Saturday, July 17, 2010

The fascination of Le Tour

If you think that cycle racing is just about getting on a bike and peddling as fast as you can, then you should watch the Tour de France. The sport is as much about tactics and outwitting your opponents as it is about speed.

The most obvious example is the way that on flat stages teams work to ensure that their fastest man is in a good position for the final sprint to the line. On those kind of days you also find teams working together in the peleton to reel back breakaway groups. Of course, if a team has a promising rider in a breakaway group, then they will be reluctant to help draw the riders back in. They are also less willing to chase a breakaway if the people in it are unlikely to affect the general classification.

Television commentators try to predict what tactics might be applied from day to day but often they get it completely wrong.

Yesterday we saw a different form of tactical riding by Alberto Contador. He knows that on long climbs, his rival for the crown Andy Schleck, will react to any movements he makes. Yesterday’s stage finished with a short but brutal climb. Contador took advantage of that and made a dash once he was close to the summit.

Although Shleck reacted to the move, he wasn’t able to keep up with the Spaniard and lost ten seconds of his lead. That might not sound much but psychologically it was significant because Contador has now revealed a weakness in his opponent. You can be sure that he will exploit that weakness in the Pyrenees where we can expect him to challenge Shleck over and over again. Or maybe he wont, maybe he will wait for the time trial – we shall have to wait and see.
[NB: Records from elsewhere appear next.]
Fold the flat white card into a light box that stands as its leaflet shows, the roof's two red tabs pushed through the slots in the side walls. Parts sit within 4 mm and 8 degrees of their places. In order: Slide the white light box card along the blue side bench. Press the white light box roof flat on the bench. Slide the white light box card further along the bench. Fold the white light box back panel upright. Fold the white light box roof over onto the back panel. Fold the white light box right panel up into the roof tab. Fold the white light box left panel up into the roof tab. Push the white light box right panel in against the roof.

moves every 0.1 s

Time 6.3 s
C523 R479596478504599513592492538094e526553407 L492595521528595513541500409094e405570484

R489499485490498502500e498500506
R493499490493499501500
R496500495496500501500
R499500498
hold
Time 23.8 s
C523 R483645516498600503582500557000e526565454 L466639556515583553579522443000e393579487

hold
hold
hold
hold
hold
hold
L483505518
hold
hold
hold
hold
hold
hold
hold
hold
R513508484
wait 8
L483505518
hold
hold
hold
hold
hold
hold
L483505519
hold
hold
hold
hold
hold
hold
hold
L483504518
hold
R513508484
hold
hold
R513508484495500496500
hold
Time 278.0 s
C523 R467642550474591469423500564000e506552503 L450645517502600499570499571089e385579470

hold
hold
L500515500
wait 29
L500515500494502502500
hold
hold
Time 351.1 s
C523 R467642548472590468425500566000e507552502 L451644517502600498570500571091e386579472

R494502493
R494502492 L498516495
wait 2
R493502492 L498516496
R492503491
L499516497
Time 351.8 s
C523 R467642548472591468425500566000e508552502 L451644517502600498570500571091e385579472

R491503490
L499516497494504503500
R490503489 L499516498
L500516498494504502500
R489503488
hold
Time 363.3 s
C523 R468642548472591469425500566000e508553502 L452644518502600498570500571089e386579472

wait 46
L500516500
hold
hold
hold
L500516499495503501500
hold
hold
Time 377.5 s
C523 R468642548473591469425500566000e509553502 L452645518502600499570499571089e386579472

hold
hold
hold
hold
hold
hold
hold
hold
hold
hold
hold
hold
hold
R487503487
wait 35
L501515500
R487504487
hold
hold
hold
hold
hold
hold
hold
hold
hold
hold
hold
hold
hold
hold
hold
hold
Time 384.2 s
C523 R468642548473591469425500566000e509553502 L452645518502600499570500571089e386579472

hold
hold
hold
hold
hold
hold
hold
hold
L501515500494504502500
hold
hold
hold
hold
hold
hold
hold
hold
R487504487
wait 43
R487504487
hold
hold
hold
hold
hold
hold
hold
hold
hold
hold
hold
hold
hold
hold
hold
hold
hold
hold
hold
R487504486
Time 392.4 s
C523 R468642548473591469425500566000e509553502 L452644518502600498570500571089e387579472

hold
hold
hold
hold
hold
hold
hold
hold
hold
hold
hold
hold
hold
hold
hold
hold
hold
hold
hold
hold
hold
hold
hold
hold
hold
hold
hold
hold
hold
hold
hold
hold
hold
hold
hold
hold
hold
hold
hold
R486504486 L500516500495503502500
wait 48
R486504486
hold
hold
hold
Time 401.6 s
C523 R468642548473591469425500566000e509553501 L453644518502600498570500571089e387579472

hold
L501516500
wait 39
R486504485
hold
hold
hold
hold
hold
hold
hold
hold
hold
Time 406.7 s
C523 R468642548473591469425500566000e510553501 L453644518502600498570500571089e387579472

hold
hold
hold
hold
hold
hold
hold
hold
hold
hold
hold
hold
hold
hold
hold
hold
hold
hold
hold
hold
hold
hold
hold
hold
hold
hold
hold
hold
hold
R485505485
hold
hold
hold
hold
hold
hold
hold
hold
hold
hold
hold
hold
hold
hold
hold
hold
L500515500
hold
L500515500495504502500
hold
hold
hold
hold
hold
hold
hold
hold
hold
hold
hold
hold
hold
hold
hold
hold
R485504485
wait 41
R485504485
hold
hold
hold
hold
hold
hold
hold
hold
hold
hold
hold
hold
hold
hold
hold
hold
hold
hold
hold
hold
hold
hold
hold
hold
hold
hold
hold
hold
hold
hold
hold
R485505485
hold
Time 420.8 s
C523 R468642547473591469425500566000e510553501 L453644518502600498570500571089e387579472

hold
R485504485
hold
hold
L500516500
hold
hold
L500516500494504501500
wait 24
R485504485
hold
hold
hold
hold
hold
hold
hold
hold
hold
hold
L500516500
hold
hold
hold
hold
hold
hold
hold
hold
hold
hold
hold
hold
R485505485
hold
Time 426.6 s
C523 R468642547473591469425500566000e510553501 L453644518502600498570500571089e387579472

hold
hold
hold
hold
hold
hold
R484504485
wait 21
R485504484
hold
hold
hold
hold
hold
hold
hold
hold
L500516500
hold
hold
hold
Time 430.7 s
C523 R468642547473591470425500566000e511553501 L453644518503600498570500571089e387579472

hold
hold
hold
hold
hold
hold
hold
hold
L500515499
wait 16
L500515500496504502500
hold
If the unexpected makes Le Tour a fascinating race to watch, it was even more interesting in the past. For example, In 1950 when the summer was particularly hot, many of the riders got off their bikes and ran into the Mediterranean at Ste-Maxime. They were of course penalised by the judges.Then in 1978, the peloton decided to ride slowly all day and finally walked across the line at Valence d'Agen in protest at having to get up early to ride more than one stage in a day. I don’t suppose anybody saw either of those events coming.